Contact with Nature: Even 20 Minutes will Help

Towards a Healthy Mind & Body

contact with nature

There are few people who don’t feel better after getting outdoors, even for a few minutes. This feeling is typically enhanced if they feel they have come in contact with nature. The most common reaction is usually something along the lines of ‘isn’t nature wonderful?’ or some such comment.

All very anecdotal. And modern living can make us forget how important it is to retain contact with nature.

But there is increasing scientific evidence that even a brief period of contact with nature each day will provide real benefits. Even 20 minutes will do. And it does not have to be contact with something extraordinary, unique or novel.

Nature is all around you. Granted some aspects of it are more enticing then others, but that’s not the point. It will do you good.

As an added benefit it’s free, ever changing, and mostly pleasurable. You just have to make a small effort to give a little of your time each day.


Health Benefits of Contact with Nature

Researchers in Japan ran tests on the biological effects of immersing people in forest environments (a practice known as Shinrin-yoku or forest-bathing). This involved a group of people walking for 15 minutes and then sitting for a similar period in either a forest or city location.

They tested them immediately afterwards and found that the people who had visited the forest had a lower heart rate, lower blood pressure, and lower levels of the stress hormone cortisol than people who visited the city.

There is also evidence for longer term effects of having regular contact with nature.

For example, urban locations with green spaces have been associated with better mental well-being among residents, including reduced stress. A review of academic studies found that the available research supports the idea that contact with nature is associated with good physical health, mental health, and feelings of social connection.


Contact with Nature and Memory Function

Researchers set out to see if spending time in nature could improve a person’s cognitive performance and memory. Memories of a group of students were tested and they were then split into two groups.

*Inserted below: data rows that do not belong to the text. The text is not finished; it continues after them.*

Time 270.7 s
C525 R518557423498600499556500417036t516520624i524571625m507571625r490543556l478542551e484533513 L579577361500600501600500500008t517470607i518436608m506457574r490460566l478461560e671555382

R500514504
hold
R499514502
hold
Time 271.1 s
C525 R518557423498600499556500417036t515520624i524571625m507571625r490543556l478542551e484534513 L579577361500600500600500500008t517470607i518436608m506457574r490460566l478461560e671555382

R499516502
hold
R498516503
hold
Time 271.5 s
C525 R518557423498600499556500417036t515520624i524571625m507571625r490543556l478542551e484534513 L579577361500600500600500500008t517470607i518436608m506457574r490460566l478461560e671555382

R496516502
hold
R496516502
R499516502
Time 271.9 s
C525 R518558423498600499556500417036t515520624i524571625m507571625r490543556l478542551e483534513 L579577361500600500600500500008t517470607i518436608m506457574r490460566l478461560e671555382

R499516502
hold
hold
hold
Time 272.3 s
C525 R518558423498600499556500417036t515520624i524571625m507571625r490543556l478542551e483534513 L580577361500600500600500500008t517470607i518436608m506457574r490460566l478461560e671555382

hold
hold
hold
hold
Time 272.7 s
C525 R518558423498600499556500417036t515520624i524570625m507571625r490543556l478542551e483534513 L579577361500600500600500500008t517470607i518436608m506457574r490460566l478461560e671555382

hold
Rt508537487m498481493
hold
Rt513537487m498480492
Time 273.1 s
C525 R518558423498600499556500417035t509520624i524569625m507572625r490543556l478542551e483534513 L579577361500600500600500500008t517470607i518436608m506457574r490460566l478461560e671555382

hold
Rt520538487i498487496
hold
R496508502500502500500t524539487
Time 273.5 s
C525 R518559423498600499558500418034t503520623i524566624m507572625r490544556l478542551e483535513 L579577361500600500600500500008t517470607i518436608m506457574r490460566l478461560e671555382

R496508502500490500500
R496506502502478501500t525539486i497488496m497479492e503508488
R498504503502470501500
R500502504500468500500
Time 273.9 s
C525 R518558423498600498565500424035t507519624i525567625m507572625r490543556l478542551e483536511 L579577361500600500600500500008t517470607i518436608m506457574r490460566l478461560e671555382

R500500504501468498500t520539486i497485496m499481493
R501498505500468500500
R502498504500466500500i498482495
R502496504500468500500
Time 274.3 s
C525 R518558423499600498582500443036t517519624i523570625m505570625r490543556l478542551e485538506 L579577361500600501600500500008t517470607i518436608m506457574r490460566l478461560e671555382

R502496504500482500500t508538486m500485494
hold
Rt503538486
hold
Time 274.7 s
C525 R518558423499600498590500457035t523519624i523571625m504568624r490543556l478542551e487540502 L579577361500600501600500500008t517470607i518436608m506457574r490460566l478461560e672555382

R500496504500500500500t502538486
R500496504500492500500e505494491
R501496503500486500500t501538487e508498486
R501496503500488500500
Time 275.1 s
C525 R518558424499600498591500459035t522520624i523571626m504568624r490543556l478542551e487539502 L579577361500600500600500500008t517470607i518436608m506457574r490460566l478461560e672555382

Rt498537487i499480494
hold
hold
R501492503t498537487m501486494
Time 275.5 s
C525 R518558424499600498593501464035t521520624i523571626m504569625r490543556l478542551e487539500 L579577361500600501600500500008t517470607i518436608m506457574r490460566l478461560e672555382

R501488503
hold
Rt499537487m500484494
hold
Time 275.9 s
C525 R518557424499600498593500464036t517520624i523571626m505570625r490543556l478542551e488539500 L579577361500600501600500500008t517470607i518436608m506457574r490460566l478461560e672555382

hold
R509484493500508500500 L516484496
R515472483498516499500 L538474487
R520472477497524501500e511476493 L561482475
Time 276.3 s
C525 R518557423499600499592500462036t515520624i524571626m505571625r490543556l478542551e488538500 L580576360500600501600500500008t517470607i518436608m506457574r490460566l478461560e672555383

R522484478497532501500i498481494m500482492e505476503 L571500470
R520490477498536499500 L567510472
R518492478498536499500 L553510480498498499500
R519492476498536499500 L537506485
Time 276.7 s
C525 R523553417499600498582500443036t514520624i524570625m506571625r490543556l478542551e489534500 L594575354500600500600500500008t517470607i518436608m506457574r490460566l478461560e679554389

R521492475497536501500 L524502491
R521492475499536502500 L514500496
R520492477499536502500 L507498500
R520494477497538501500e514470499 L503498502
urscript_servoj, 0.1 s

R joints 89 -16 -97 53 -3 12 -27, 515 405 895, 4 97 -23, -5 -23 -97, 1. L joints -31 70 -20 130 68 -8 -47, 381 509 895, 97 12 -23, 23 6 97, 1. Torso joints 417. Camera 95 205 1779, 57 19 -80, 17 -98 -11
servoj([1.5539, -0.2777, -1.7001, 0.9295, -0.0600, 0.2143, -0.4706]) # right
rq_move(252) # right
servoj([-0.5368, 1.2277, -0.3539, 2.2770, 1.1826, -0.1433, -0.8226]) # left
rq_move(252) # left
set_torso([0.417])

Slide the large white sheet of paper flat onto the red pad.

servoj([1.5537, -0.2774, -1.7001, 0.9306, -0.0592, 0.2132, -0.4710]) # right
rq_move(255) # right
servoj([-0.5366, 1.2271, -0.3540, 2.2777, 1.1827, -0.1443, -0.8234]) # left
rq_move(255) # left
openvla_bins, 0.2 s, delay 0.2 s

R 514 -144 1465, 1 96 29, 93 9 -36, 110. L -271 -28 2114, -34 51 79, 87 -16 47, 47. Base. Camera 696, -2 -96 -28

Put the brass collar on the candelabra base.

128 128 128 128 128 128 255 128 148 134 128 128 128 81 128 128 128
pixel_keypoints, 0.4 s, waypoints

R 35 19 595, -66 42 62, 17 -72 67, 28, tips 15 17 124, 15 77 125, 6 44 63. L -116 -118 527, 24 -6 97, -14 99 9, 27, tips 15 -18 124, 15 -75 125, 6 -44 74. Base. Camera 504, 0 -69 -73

One group went for a walk in an arboretum, while the other went for a walk in a city.

contact with nature


The memory tests were repeated after they returned. Those who had gone on the nature walk performed significantly better in terms of their memory skills in the second test than they had previously. In contrast, there was no difference for the students who had walked in the city.

A later test showed that they did not even have to go for a walk. Simply looking at pictures of nature for 10 minutes improved memory and the ability to resist distractions when compared to looking at pictures of city scenes.


Nature and Stress Relief

Recent research shows that taking even twenty minutes out of your day to stroll or sit in a place that makes you feel in contact with nature will significantly lower your stress hormone levels.

In the study, participants were asked to spend time in nature, i.e. take a nature pill, with a duration of 10 minutes or more, at least 3 times a week over an 8-week period. Levels of cortisol, a stress hormone, were measured from saliva samples taken before and after, once every two weeks.

The time of day, duration, and the place of their interaction with nature was left to the discretion of the participant. There were just two requirements. Nature was defined as anywhere outside and it was necessary that the time spent outside made participant feel like they’ve interacted with nature. Not very onerous.

There were also required to avoid factors that might cause stress while outside. For example, they needed to go out in daylight, avoid aerobic exercise, and avoid telecommunications, conversations and reading.

The data revealed that just a twenty-minute nature experience was enough to significantly reduce cortisol levels.

If you can spend a little more time in nature, say, 20 to 30 minutes sitting or walking, the cortisol levels dropped at their greatest rate. Spending greater lengths of time outside showed additional de-stressing benefits but at a slower rate.

contact with nature


This finding that even relatively brief periods can provide big benefits is supported by other research into the link between nature and well-being based on a survey of the overall health and life satisfaction of 20,000 people in the UK. The survey had also included questions on interaction with nature that enabled the researchers to examine the relationships.

They found that people who said they had spent two hours or more in nature during the last week were significantly more likely to report good health and high life satisfaction compared to people who said they spent no time outside.

The researchers found no reliable positive impact for people who spent only one hour in nature, but did find that health generally improved as people spent more time, up to five hours. Spending more than five hours outdoors returned no additional benefits.


Give Yourself a Nature-Pill

When it came to overall health and life satisfaction, the benefits of spending two to three hours in nature were similar to the benefits of getting two to three hours of physical exercise a week.

An important implication of these findings is that a doctor treating symptoms of stress, and possibly other ailments, can prescribe ‘nature-pills’ – getting outside for brief periods on a regular basis and just being there in contact with nature – in the knowledge that they have a real measurable effect.

But why go to the doctor at all? This is a real viable and legitimate instance where ‘self-medication’ will help by giving yourself a nature pill.